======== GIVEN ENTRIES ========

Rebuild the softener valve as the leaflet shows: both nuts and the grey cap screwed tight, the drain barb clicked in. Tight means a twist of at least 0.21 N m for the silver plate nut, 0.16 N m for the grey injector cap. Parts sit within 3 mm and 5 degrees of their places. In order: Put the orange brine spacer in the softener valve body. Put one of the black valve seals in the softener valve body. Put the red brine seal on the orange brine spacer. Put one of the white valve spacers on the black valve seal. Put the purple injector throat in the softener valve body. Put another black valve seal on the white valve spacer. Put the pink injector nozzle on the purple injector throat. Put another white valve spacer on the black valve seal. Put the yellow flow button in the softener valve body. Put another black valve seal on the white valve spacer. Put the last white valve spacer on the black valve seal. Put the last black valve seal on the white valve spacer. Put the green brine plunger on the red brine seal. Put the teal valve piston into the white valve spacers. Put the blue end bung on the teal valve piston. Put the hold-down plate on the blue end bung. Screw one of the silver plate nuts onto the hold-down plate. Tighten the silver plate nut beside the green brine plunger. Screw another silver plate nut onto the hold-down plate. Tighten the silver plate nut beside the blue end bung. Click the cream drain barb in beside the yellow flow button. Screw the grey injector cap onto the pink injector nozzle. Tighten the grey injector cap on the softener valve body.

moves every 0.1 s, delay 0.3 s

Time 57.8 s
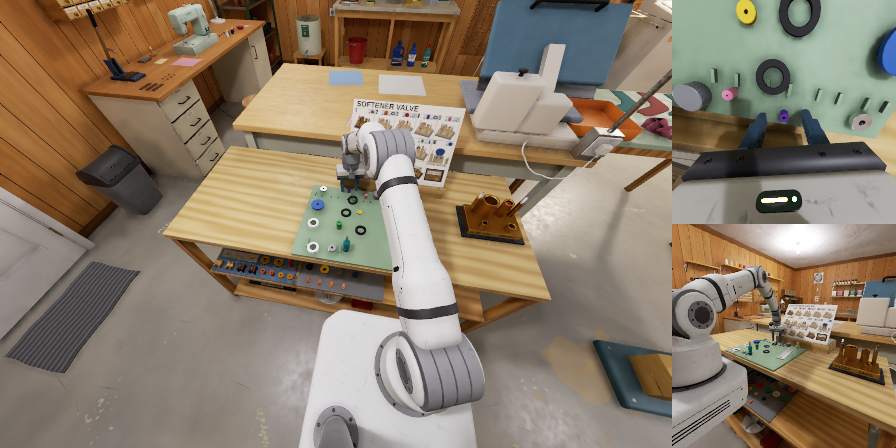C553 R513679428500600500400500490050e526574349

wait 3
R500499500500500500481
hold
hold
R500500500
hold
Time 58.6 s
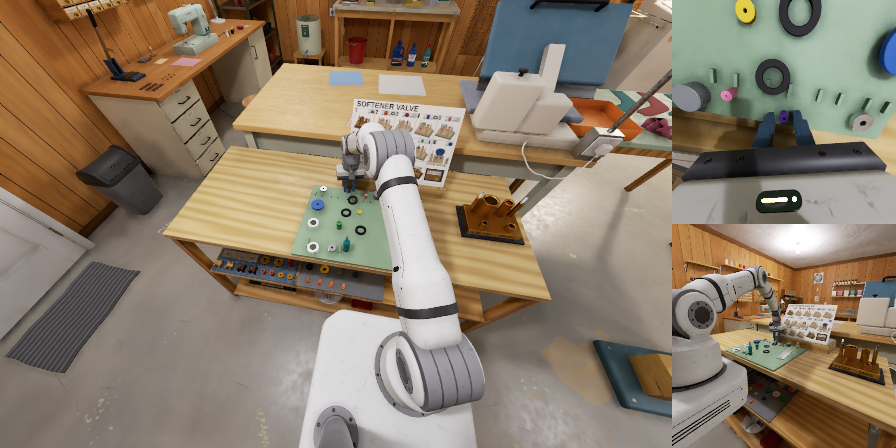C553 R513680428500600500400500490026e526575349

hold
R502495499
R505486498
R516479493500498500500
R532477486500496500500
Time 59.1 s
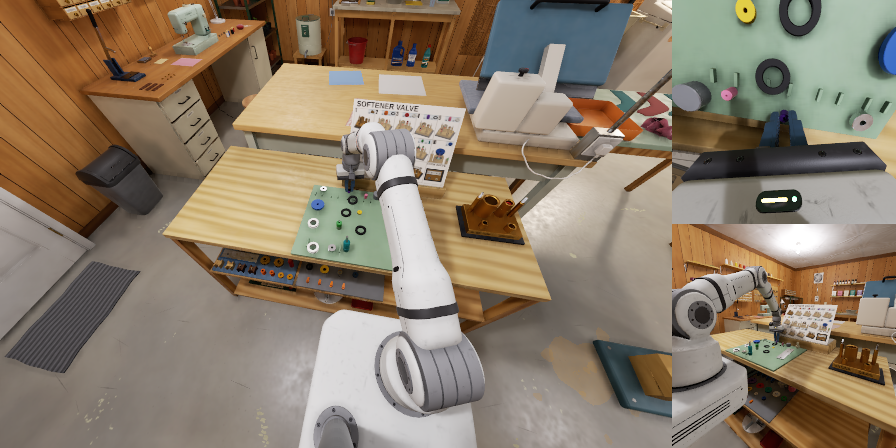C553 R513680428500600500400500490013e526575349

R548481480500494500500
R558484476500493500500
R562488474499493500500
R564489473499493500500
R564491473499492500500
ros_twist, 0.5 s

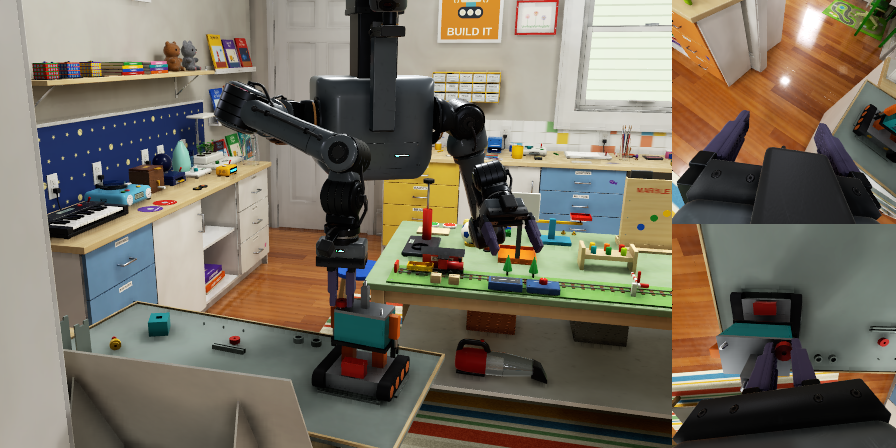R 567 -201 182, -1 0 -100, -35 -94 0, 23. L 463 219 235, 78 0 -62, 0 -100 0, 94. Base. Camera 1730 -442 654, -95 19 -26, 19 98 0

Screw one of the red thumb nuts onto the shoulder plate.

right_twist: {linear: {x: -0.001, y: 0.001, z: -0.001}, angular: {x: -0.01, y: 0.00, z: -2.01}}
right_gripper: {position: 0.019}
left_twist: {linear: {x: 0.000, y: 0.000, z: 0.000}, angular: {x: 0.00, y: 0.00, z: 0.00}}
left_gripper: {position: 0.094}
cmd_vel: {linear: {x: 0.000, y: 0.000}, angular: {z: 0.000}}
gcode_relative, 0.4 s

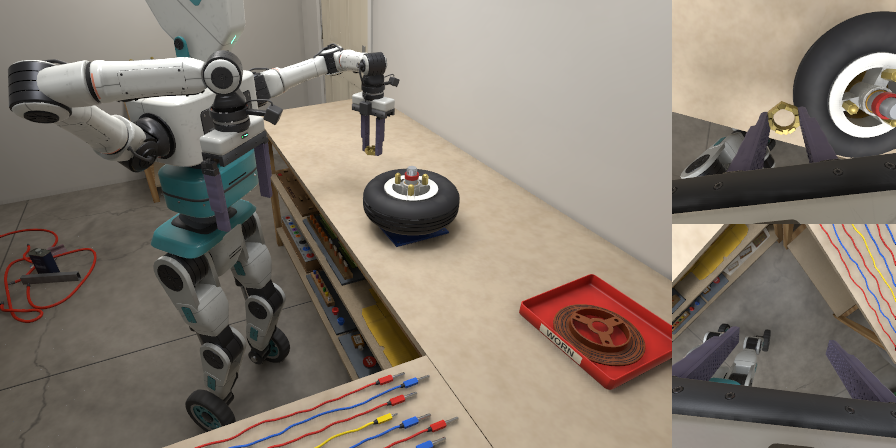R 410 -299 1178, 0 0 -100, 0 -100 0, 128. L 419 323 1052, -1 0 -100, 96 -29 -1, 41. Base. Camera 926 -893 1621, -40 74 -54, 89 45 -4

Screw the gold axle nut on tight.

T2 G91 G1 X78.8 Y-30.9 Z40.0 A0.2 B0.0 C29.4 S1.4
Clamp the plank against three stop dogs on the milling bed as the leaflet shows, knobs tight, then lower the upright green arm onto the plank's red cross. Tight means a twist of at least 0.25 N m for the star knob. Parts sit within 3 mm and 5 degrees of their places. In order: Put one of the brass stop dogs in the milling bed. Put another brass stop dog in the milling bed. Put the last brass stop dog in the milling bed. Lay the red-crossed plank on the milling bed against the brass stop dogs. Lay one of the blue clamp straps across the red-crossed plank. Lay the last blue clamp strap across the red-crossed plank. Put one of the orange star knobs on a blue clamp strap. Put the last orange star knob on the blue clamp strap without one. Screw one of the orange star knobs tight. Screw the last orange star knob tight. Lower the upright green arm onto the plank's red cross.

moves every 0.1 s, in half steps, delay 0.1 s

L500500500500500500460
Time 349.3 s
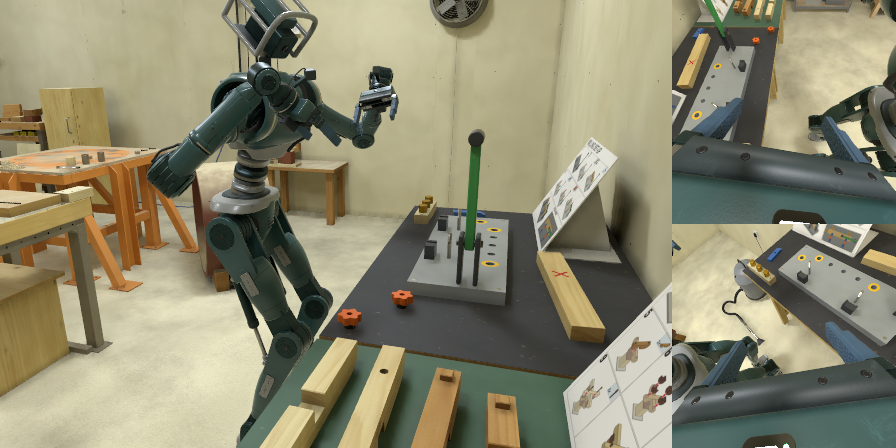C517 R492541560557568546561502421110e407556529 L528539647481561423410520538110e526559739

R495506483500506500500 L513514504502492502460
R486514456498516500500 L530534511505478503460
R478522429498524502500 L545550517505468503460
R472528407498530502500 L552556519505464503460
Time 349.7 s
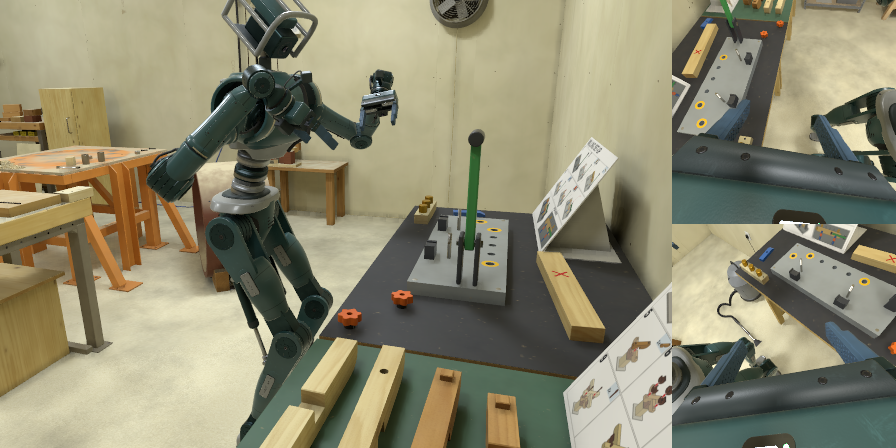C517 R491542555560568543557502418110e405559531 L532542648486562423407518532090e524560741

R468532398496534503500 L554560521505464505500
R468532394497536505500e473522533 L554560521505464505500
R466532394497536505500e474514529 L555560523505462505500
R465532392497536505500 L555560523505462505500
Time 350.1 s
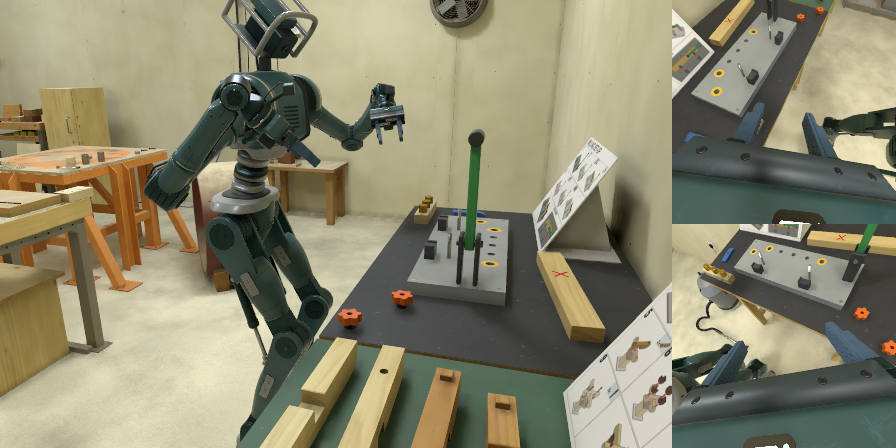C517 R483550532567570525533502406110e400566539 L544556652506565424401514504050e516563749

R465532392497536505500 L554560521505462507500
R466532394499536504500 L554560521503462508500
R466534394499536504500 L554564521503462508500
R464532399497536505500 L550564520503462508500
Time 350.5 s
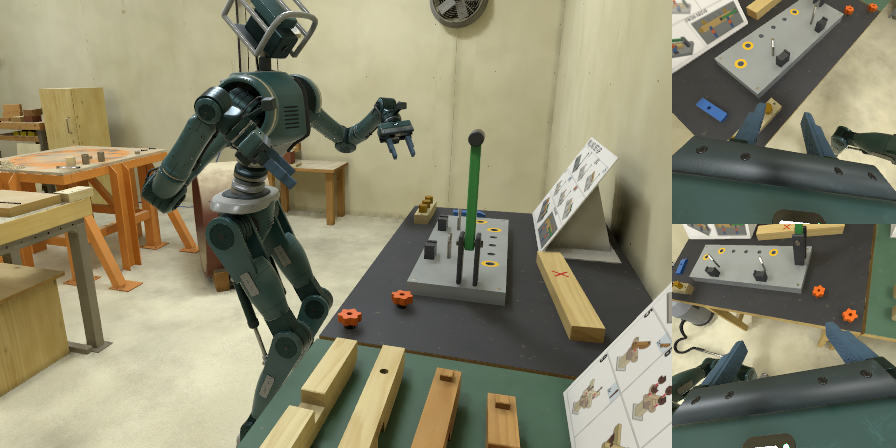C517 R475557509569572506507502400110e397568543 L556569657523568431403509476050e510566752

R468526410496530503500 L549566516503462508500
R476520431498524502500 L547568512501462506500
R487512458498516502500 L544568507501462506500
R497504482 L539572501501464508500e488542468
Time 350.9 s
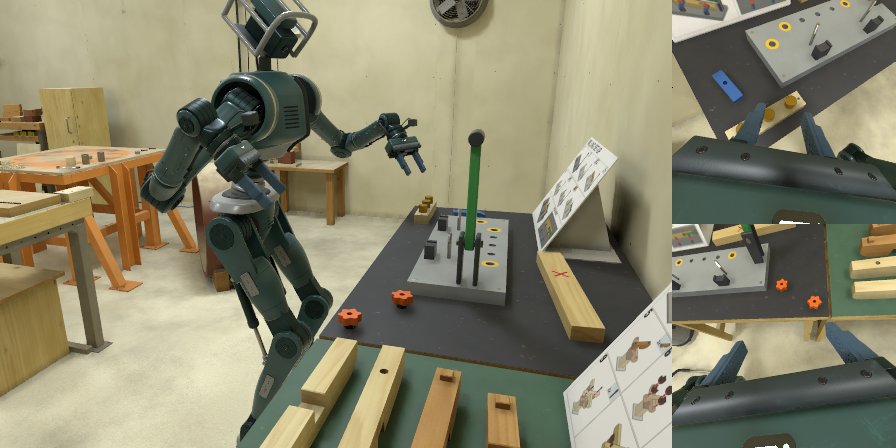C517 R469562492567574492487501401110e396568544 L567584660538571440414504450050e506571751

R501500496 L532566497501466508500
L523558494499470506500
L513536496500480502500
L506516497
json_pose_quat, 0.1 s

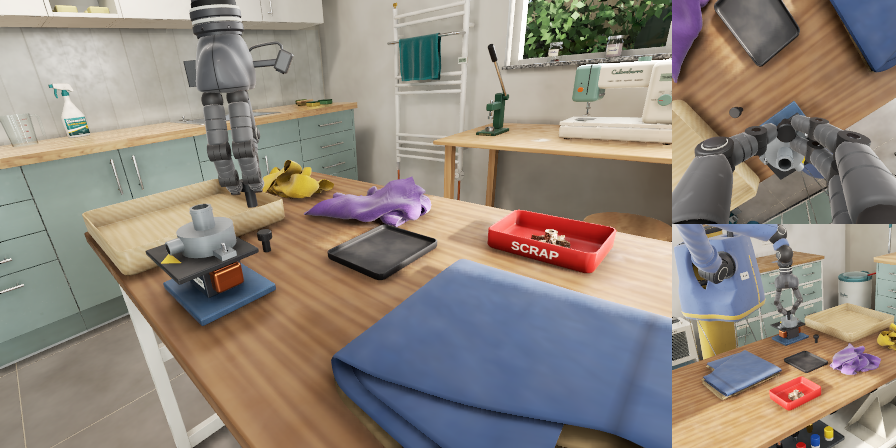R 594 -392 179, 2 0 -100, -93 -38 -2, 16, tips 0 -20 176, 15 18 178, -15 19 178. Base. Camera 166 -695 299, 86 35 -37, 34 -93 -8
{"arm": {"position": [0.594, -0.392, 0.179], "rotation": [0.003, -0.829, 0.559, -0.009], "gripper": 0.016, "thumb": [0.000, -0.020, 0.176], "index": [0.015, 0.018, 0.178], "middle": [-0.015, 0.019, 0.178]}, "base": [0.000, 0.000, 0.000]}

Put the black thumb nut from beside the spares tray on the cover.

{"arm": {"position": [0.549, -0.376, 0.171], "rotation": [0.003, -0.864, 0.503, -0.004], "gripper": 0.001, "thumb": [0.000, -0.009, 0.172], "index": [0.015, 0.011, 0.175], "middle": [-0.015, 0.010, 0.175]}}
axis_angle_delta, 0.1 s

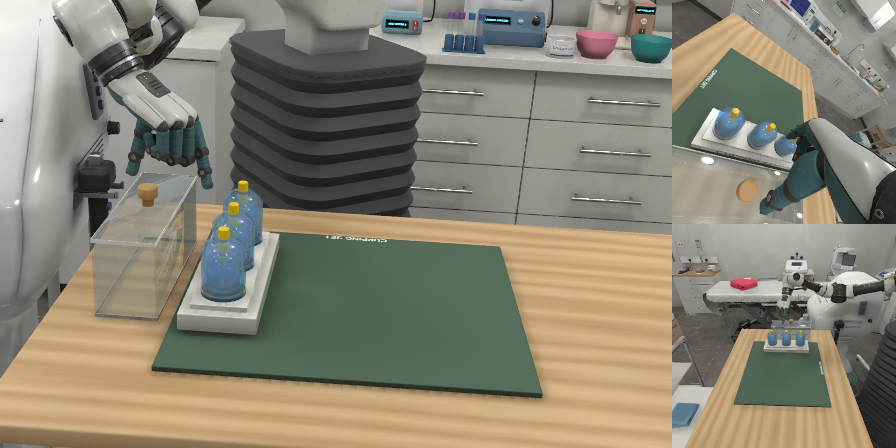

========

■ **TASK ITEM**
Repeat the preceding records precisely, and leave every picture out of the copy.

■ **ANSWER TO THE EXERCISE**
Rebuild the softener valve as the leaflet shows: both nuts and the grey cap screwed tight, the drain barb clicked in. Tight means a twist of at least 0.21 N m for the silver plate nut, 0.16 N m for the grey injector cap. Parts sit within 3 mm and 5 degrees of their places. In order: Put the orange brine spacer in the softener valve body. Put one of the black valve seals in the softener valve body. Put the red brine seal on the orange brine spacer. Put one of the white valve spacers on the black valve seal. Put the purple injector throat in the softener valve body. Put another black valve seal on the white valve spacer. Put the pink injector nozzle on the purple injector throat. Put another white valve spacer on the black valve seal. Put the yellow flow button in the softener valve body. Put another black valve seal on the white valve spacer. Put the last white valve spacer on the black valve seal. Put the last black valve seal on the white valve spacer. Put the green brine plunger on the red brine seal. Put the teal valve piston into the white valve spacers. Put the blue end bung on the teal valve piston. Put the hold-down plate on the blue end bung. Screw one of the silver plate nuts onto the hold-down plate. Tighten the silver plate nut beside the green brine plunger. Screw another silver plate nut onto the hold-down plate. Tighten the silver plate nut beside the blue end bung. Click the cream drain barb in beside the yellow flow button. Screw the grey injector cap onto the pink injector nozzle. Tighten the grey injector cap on the softener valve body.

moves every 0.1 s, delay 0.3 s

Time 57.8 s
C553 R513679428500600500400500490050e526574349

wait 3
R500499500500500500481
hold
hold
R500500500
hold
Time 58.6 s
C553 R513680428500600500400500490026e526575349

hold
R502495499
R505486498
R516479493500498500500
R532477486500496500500
Time 59.1 s
C553 R513680428500600500400500490013e526575349

R548481480500494500500
R558484476500493500500
R562488474499493500500
R564489473499493500500
R564491473499492500500
ros_twist, 0.5 s

R 567 -201 182, -1 0 -100, -35 -94 0, 23. L 463 219 235, 78 0 -62, 0 -100 0, 94. Base. Camera 1730 -442 654, -95 19 -26, 19 98 0

Screw one of the red thumb nuts onto the shoulder plate.

right_twist: {linear: {x: -0.001, y: 0.001, z: -0.001}, angular: {x: -0.01, y: 0.00, z: -2.01}}
right_gripper: {position: 0.019}
left_twist: {linear: {x: 0.000, y: 0.000, z: 0.000}, angular: {x: 0.00, y: 0.00, z: 0.00}}
left_gripper: {position: 0.094}
cmd_vel: {linear: {x: 0.000, y: 0.000}, angular: {z: 0.000}}
gcode_relative, 0.4 s

R 410 -299 1178, 0 0 -100, 0 -100 0, 128. L 419 323 1052, -1 0 -100, 96 -29 -1, 41. Base. Camera 926 -893 1621, -40 74 -54, 89 45 -4

Screw the gold axle nut on tight.

T2 G91 G1 X78.8 Y-30.9 Z40.0 A0.2 B0.0 C29.4 S1.4
Clamp the plank against three stop dogs on the milling bed as the leaflet shows, knobs tight, then lower the upright green arm onto the plank's red cross. Tight means a twist of at least 0.25 N m for the star knob. Parts sit within 3 mm and 5 degrees of their places. In order: Put one of the brass stop dogs in the milling bed. Put another brass stop dog in the milling bed. Put the last brass stop dog in the milling bed. Lay the red-crossed plank on the milling bed against the brass stop dogs. Lay one of the blue clamp straps across the red-crossed plank. Lay the last blue clamp strap across the red-crossed plank. Put one of the orange star knobs on a blue clamp strap. Put the last orange star knob on the blue clamp strap without one. Screw one of the orange star knobs tight. Screw the last orange star knob tight. Lower the upright green arm onto the plank's red cross.

moves every 0.1 s, in half steps, delay 0.1 s

L500500500500500500460
Time 349.3 s
C517 R492541560557568546561502421110e407556529 L528539647481561423410520538110e526559739

R495506483500506500500 L513514504502492502460
R486514456498516500500 L530534511505478503460
R478522429498524502500 L545550517505468503460
R472528407498530502500 L552556519505464503460
Time 349.7 s
C517 R491542555560568543557502418110e405559531 L532542648486562423407518532090e524560741

R468532398496534503500 L554560521505464505500
R468532394497536505500e473522533 L554560521505464505500
R466532394497536505500e474514529 L555560523505462505500
R465532392497536505500 L555560523505462505500
Time 350.1 s
C517 R483550532567570525533502406110e400566539 L544556652506565424401514504050e516563749

R465532392497536505500 L554560521505462507500
R466532394499536504500 L554560521503462508500
R466534394499536504500 L554564521503462508500
R464532399497536505500 L550564520503462508500
Time 350.5 s
C517 R475557509569572506507502400110e397568543 L556569657523568431403509476050e510566752

R468526410496530503500 L549566516503462508500
R476520431498524502500 L547568512501462506500
R487512458498516502500 L544568507501462506500
R497504482 L539572501501464508500e488542468
Time 350.9 s
C517 R469562492567574492487501401110e396568544 L567584660538571440414504450050e506571751

R501500496 L532566497501466508500
L523558494499470506500
L513536496500480502500
L506516497
json_pose_quat, 0.1 s

R 594 -392 179, 2 0 -100, -93 -38 -2, 16, tips 0 -20 176, 15 18 178, -15 19 178. Base. Camera 166 -695 299, 86 35 -37, 34 -93 -8
{"arm": {"position": [0.594, -0.392, 0.179], "rotation": [0.003, -0.829, 0.559, -0.009], "gripper": 0.016, "thumb": [0.000, -0.020, 0.176], "index": [0.015, 0.018, 0.178], "middle": [-0.015, 0.019, 0.178]}, "base": [0.000, 0.000, 0.000]}

Put the black thumb nut from beside the spares tray on the cover.

{"arm": {"position": [0.549, -0.376, 0.171], "rotation": [0.003, -0.864, 0.503, -0.004], "gripper": 0.001, "thumb": [0.000, -0.009, 0.172], "index": [0.015, 0.011, 0.175], "middle": [-0.015, 0.010, 0.175]}}
axis_angle_delta, 0.1 s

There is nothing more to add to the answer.